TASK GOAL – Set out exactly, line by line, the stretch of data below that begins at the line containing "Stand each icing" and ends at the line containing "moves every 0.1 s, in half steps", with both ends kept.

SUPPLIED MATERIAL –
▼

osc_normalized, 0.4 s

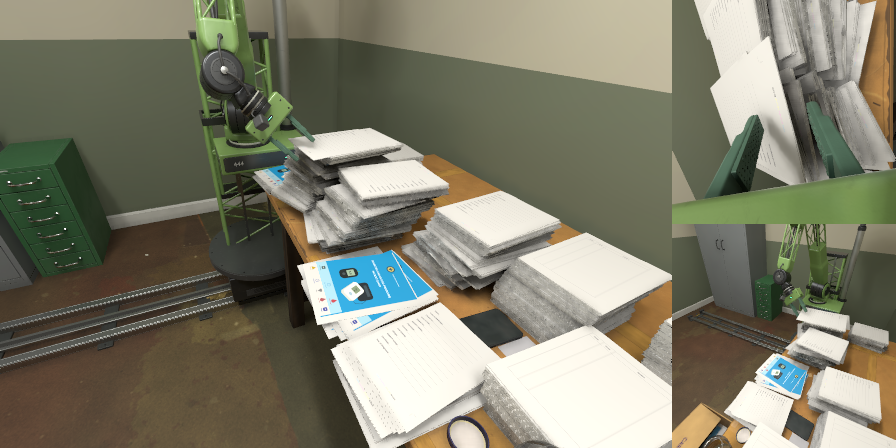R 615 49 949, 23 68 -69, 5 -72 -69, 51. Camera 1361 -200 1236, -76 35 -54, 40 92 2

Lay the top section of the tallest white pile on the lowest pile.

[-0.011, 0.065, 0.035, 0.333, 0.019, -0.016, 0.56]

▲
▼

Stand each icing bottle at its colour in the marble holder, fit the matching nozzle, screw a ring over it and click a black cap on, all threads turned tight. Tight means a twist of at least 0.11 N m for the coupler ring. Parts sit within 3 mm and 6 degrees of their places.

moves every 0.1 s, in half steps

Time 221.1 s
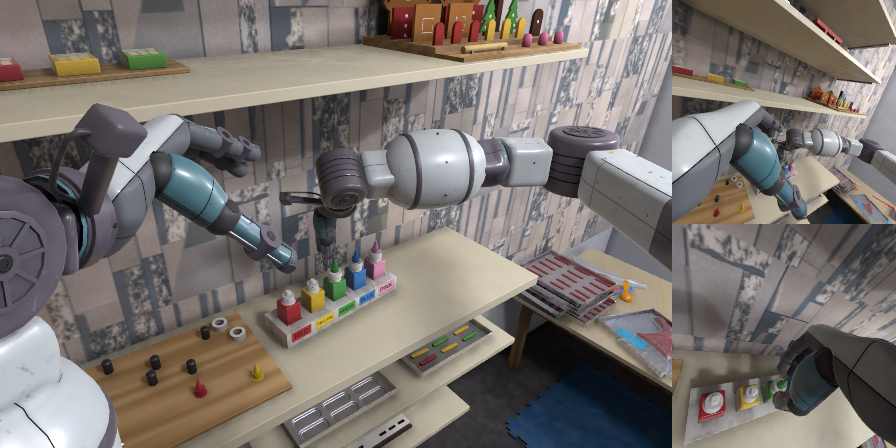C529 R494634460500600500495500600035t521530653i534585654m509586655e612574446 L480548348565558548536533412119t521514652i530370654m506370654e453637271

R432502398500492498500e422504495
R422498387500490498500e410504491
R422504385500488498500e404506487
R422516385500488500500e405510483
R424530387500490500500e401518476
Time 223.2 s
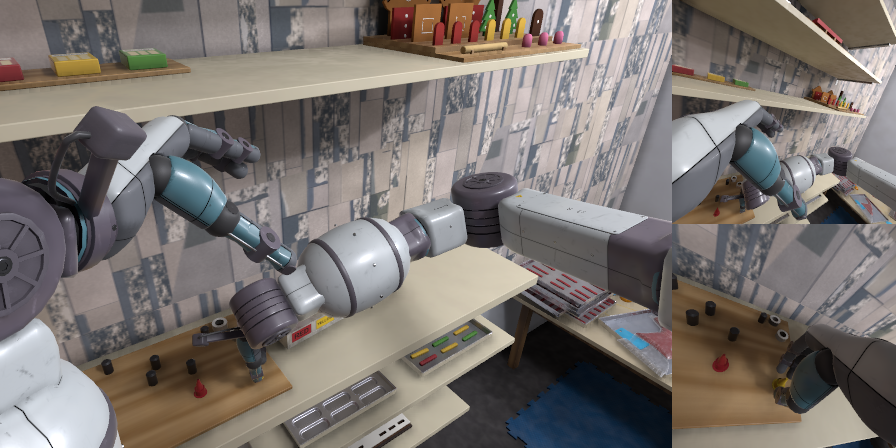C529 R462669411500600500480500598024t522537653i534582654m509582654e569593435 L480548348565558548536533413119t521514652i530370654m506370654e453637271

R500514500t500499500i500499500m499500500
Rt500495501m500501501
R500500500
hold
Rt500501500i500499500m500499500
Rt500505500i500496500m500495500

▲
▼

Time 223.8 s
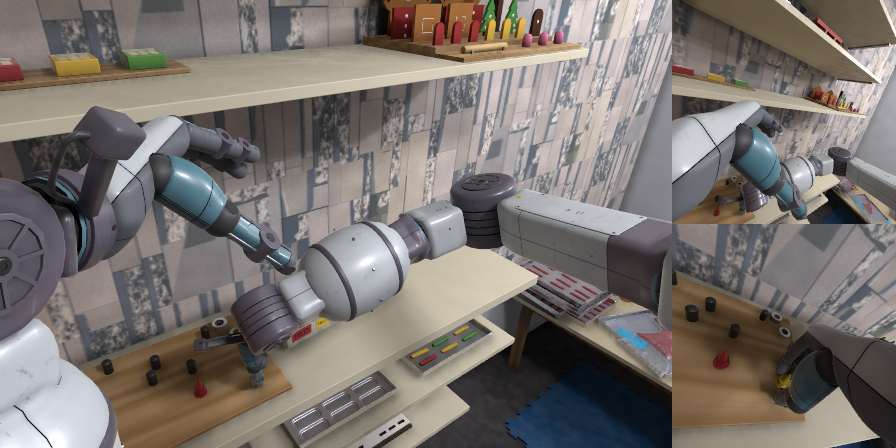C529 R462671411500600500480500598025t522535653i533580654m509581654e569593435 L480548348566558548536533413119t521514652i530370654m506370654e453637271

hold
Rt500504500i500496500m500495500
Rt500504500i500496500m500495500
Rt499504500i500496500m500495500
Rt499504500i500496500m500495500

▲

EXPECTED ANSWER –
Stand each icing bottle at its colour in the marble holder, fit the matching nozzle, screw a ring over it and click a black cap on, all threads turned tight. Tight means a twist of at least 0.11 N m for the coupler ring. Parts sit within 3 mm and 6 degrees of their places.

moves every 0.1 s, in half steps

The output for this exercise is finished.